Notre force, nous la tirons de notre solidarité. C’est pourquoi il est impératif de soutenir le personnel de santé en lutte. À la fois dans la rue, comme nous l’avons fait en manifestant à leur côté cet été. Mais également en faisant tout ce qui est possible pour ne pas saturer les hôpitaux. Les Comités pour la Prévention et la Protection du Travail (CPPT) doivent avoir toute latitude pour évaluer les conditions sanitaires sur les lieux de travail et pour décider de la suspension du travail sans perte de salaire partout où ces conditions sont insuffisantes pour éviter la propagation du virus.
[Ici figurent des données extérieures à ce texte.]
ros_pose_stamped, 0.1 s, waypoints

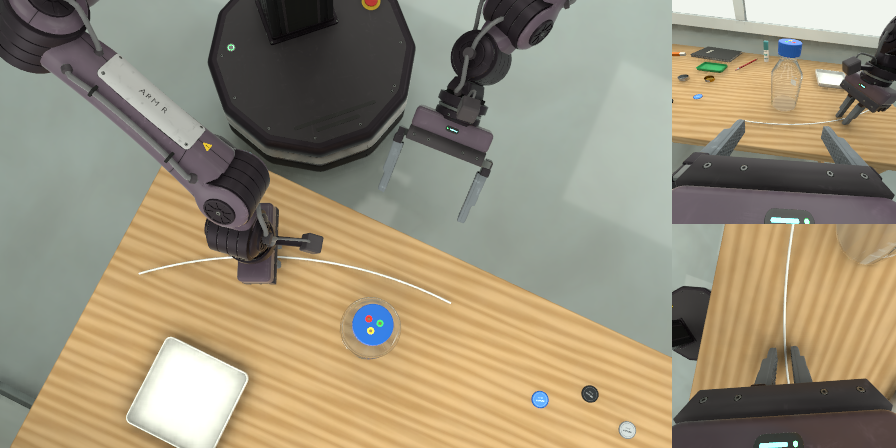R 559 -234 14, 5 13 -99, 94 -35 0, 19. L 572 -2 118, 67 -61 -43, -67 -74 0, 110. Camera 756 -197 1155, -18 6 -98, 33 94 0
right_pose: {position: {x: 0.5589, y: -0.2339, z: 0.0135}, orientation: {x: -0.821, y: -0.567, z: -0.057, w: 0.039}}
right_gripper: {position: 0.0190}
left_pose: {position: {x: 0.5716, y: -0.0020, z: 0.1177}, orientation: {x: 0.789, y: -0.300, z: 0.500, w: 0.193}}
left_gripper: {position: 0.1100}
À plus large échelle, il reste à traiter la question de l’allocation des moyens pour la production du matériel de soin et de prévention nécessaire. Nous avons déjà décrit le gaspillage de ressources que constitue la chasse gardée et la mise en compétition des firmes pharmaceutiques pour obtenir les brevets de vaccin avant leurs concurrentes. Il faut également évoquer la vaste capacité de tests inutilisée sous le contrôle de capitaux privés alors que le nombre de tests sous contrôle public est saturé. Le refus de les réquisitionner relève du choix politique de faire passer le droit de propriété privée capitaliste avant les intérêts de la majorité de la population. Or nous avons déjà illustré plus haut comment toutes les mesures prises contre la crise sont anticapitalistes. Nous réclamons simplement de pousser cette logique jusqu’au bout !

La réquisition des ressources nécessaires, la réallocation des moyens vers la production utile et l’arrêt des secteurs non essentiels auraient des conséquences catastrophiques pour les profits des groupes privés. Cependant, la recherche de leur maximisation est la condition sine qua non du mode de production capitaliste. Une contestation sérieuse du principe de rentabilité qui étouffe les capacités productives de la société devra donc, nécessairement, s’accompagner d’une lutte politique déterminée pour la sauvegarde de nos emplois par la nationalisation des secteurs clés de l’économie comme la production pharmaceutique.